Research
Current Research: Using Alignment to Improve Reward Design in RL
Towards Improving Reward Design in RL: A Reward Alignment Metric for RL Practitioners
In this work, we develop a reward alignment metric, the Trajectory Alignment Coefficient, to evaluate how well a reward function, discount factor pair encodes the preferences of a domain expert. The Trajectory Alignment Coefficient quantifies the similarity between a human stakeholder’s ranking of trajectory distributions and those induced by a given reward function, discount factor pair. We prove that this metric is invariant to potential based reward shaping and positive linear transformations.
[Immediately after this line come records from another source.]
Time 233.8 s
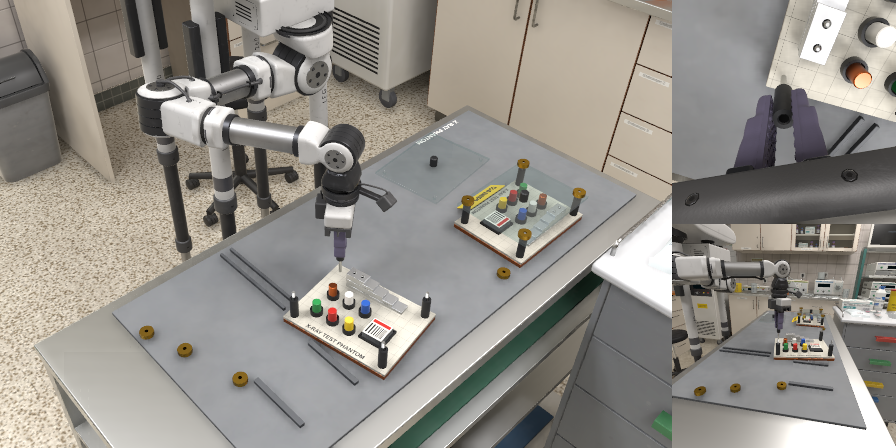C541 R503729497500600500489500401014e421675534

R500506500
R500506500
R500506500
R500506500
Additionally, we demostrate in a user study of RL practioneries, that access to our reward metric during reward selection can make the process easier and lead to more performant reward functions.
Published at RLC 2025.
Past Research: Improving Preference-based RL Algorithms
Leveraging Sub-Optimal Data for Human-in-the-Loop Reinforcement Learning
In this work, we propose a simple technique that utilizes reward-free, low-quality data to boost the performance of off-the-shelf preference-based RL algorithms. Most importantly, we validate our approach with a human-user study.
Published at ICLR 2025.
Boosting Robustness in Preference-Based Reinforcement Learning with Dynamic Sparsity
In this paper, we tackle the problem of learning reward models from human preferences in extremely noisy environments. We found that by leveraging principles of dynamic sparse training, reward models can effectively learn to focus on task-relevant features.
Published at AAMAS 2025 (Extended Abstract).